Enhancing performance prediction of municipal solid waste generation: a strategic management
Xiaoming Liu, Wei Zhi, Abed Akhundzada
Abstract
Municipal Solid Waste Generation (MSWG) presents a significant challenge for sustainable urban development, with waste production escalating at alarming rates worldwide. To address this issue, accurate predictive models are essential for optimizing waste management strategies. This study utilizes a comprehensive dataset of 4,343 records from municipal waste management, incorporating variables such as population density, urbanization indices, and waste composition. Advanced machine learning algorithms, including Decision Trees (DT), Random Forest (RF), LightGBM, and XGBoost, are employed, with XGBoost being introduced as a novel approach for MSWG prediction.

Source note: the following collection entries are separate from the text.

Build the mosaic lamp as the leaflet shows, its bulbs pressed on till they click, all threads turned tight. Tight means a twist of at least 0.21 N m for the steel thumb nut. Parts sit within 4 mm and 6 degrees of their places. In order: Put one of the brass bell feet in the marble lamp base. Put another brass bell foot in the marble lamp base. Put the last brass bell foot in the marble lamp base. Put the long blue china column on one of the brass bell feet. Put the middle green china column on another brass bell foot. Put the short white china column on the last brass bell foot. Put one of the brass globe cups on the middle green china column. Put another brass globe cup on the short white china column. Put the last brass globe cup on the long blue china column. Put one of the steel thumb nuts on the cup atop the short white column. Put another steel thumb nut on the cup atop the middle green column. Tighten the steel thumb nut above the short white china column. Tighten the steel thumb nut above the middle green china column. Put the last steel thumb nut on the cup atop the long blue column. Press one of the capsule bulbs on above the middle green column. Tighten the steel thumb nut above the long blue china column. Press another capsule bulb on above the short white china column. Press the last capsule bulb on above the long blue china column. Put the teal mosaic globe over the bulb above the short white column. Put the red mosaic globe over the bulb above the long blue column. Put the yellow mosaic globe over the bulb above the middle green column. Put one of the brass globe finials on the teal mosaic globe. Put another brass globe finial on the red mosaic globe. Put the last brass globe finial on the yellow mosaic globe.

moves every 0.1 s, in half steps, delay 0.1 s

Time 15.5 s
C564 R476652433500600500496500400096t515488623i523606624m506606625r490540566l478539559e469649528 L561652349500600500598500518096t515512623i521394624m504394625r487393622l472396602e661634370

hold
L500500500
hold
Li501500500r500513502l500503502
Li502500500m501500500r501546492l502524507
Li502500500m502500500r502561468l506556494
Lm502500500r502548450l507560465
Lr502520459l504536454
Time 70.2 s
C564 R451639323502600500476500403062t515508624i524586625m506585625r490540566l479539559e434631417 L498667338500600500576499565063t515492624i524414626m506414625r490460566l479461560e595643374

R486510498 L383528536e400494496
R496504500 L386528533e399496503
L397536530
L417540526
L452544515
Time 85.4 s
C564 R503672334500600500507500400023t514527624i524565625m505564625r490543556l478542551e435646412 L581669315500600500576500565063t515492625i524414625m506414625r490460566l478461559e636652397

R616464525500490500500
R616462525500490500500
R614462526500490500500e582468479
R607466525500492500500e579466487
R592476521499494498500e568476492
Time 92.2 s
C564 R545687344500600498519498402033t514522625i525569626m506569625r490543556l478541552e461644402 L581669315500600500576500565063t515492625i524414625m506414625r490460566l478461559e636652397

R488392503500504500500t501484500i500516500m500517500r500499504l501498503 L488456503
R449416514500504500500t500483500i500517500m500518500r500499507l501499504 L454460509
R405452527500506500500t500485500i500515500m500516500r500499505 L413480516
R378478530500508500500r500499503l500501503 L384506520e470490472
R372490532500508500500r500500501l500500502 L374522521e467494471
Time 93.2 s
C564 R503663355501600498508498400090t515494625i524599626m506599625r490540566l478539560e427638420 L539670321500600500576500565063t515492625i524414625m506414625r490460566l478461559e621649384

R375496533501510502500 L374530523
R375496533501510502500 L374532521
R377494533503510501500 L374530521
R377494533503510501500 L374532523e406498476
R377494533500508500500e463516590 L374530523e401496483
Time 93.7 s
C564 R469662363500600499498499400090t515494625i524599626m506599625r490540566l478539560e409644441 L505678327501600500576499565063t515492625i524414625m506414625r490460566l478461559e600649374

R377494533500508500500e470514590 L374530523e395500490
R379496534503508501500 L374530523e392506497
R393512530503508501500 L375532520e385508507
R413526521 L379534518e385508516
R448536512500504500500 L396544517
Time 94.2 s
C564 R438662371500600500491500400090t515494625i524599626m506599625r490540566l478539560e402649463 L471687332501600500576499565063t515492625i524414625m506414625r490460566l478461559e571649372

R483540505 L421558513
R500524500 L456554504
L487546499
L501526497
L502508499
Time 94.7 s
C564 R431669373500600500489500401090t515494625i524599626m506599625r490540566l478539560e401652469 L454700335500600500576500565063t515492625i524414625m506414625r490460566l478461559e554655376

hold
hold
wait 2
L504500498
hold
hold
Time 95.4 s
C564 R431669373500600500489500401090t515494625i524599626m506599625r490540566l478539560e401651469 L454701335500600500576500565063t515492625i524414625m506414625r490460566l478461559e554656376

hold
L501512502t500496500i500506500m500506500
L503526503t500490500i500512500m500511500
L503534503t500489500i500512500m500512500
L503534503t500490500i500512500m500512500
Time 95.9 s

Its ability to model complex nonlinear relationships, handle missing data and outliers robustly, and prevent overfitting through advanced regularization techniques sets it apart from other models. The study finds that XGBoost outperforms the other algorithms, achieving an R 2 value of 0.985 and an RMSE of 0.056, making it the most accurate predictor of MSWG. The flexibility and scalability of XGBoost further enhance its applicability in managing diverse datasets, and its feature-ranking capability is instrumental in identifying key factors influencing waste generation. The results demonstrate that incorporating XGBoost into waste management frameworks can significantly improve resource allocation, reduce operational costs, and contribute to environmental sustainability. This approach not only advances predictive methodologies in MSWG management but also provides actionable insights for urban planners and policymakers in effectively tackling the growing waste management crisis. The findings highlight the potential of machine learning, particularly XGBoost, as a transformative tool for strategic decision-making in environmental management.